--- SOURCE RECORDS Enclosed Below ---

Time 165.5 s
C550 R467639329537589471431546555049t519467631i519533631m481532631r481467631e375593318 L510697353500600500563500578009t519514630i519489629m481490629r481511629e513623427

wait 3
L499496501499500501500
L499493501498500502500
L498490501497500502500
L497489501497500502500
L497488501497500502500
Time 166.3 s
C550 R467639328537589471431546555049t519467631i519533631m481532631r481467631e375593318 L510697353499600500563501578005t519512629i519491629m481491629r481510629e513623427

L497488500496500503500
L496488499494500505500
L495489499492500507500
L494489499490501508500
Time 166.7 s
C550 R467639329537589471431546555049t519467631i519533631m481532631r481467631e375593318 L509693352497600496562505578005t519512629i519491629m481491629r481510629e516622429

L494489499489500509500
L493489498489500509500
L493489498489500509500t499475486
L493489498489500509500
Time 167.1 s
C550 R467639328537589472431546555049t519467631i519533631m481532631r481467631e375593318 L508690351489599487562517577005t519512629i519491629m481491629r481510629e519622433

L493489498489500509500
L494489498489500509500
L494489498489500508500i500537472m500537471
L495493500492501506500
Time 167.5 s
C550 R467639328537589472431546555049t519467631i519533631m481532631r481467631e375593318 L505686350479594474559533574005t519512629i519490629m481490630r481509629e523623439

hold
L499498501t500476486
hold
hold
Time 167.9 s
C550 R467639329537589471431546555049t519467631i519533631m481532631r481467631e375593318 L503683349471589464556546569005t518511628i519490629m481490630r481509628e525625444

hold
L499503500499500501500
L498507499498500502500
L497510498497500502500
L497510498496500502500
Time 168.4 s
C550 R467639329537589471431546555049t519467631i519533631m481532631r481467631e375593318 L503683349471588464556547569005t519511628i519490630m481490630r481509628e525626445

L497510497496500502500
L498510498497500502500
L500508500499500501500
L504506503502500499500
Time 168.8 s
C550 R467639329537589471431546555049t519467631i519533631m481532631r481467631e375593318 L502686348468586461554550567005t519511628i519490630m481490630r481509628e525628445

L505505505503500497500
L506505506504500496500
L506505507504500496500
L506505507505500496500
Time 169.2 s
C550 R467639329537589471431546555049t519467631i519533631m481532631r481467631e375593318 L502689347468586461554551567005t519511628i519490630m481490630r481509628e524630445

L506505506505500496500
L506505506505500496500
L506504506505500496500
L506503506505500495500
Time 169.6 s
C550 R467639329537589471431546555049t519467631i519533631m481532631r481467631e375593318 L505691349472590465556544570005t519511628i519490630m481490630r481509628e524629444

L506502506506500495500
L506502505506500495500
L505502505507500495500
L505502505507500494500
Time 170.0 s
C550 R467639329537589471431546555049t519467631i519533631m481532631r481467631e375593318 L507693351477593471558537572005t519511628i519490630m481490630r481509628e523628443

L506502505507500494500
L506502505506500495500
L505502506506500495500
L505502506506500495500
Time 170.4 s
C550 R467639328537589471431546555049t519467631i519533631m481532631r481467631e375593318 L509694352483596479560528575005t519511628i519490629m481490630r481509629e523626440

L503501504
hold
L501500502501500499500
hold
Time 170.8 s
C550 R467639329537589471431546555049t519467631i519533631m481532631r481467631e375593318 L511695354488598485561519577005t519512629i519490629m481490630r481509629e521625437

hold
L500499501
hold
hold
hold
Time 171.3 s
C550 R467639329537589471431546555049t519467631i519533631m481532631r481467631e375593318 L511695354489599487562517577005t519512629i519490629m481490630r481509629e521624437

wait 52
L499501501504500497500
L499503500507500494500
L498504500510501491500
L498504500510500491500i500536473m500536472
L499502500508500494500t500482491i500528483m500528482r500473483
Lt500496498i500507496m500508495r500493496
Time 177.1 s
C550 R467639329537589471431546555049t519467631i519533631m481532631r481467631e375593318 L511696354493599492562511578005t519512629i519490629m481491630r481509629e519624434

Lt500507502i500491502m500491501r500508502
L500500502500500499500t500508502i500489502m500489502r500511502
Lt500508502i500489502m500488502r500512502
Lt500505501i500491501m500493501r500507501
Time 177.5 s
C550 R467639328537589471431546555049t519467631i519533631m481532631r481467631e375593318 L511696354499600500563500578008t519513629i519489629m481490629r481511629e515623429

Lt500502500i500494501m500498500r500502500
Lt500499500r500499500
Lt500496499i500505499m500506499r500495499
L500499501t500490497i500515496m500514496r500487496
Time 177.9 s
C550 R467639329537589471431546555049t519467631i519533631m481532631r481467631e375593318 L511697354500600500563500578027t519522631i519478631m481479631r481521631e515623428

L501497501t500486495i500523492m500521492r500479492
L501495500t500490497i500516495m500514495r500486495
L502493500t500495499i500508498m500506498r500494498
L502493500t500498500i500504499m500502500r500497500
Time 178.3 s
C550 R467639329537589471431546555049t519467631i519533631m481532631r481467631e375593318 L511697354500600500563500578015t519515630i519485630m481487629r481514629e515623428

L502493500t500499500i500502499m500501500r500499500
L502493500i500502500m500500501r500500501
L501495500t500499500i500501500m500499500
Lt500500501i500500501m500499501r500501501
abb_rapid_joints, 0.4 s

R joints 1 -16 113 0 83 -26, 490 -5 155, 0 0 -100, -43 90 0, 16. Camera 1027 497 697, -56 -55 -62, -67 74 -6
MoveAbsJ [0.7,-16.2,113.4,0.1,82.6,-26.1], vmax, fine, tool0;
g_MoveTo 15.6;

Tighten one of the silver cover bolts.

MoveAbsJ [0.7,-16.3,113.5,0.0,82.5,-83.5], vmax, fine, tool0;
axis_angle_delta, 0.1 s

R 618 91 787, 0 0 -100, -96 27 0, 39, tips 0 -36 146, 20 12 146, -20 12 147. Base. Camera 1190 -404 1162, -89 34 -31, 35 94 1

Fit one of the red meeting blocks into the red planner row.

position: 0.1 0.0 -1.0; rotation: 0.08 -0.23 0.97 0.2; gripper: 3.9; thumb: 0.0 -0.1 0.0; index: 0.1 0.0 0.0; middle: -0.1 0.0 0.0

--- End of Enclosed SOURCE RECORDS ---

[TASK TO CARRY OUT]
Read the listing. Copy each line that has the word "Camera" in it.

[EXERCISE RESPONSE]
R joints 1 -16 113 0 83 -26, 490 -5 155, 0 0 -100, -43 90 0, 16. Camera 1027 497 697, -56 -55 -62, -67 74 -6
R 618 91 787, 0 0 -100, -96 27 0, 39, tips 0 -36 146, 20 12 146, -20 12 147. Base. Camera 1190 -404 1162, -89 34 -31, 35 94 1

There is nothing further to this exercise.